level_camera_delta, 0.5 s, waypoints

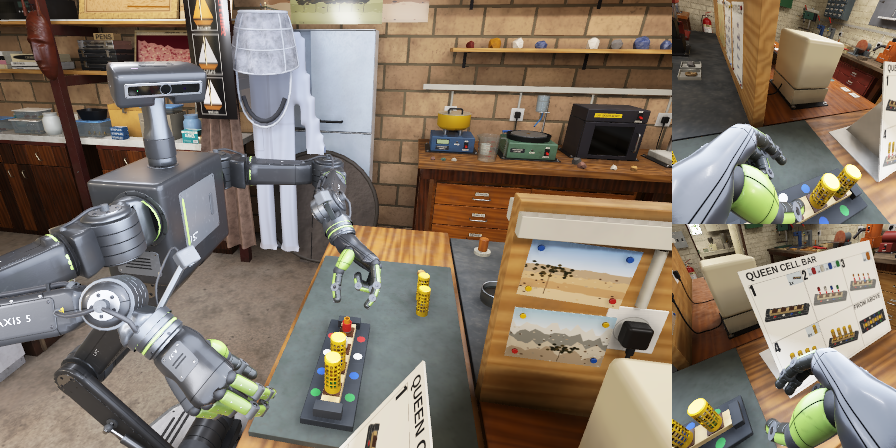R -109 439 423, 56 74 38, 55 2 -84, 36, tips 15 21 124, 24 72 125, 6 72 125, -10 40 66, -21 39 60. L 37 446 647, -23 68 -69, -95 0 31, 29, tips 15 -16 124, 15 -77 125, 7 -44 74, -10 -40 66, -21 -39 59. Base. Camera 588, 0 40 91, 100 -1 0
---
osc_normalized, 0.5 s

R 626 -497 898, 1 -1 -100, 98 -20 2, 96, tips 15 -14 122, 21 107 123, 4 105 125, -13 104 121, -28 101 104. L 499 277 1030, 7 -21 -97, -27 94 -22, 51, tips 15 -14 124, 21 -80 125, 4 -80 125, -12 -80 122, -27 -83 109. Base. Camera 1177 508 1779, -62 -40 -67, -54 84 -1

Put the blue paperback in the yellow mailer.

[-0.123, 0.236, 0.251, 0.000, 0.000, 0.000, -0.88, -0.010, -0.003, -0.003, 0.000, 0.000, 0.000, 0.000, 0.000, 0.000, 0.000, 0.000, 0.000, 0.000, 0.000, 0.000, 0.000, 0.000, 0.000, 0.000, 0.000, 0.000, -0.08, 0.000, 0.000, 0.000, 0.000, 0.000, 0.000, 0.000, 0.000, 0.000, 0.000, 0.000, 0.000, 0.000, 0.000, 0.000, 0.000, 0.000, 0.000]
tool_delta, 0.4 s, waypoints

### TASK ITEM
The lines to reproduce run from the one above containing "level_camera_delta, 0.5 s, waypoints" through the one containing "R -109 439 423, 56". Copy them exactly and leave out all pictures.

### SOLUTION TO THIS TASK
level_camera_delta, 0.5 s, waypoints

R -109 439 423, 56 74 38, 55 2 -84, 36, tips 15 21 124, 24 72 125, 6 72 125, -10 40 66, -21 39 60. L 37 446 647, -23 68 -69, -95 0 31, 29, tips 15 -16 124, 15 -77 125, 7 -44 74, -10 -40 66, -21 -39 59. Base. Camera 588, 0 40 91, 100 -1 0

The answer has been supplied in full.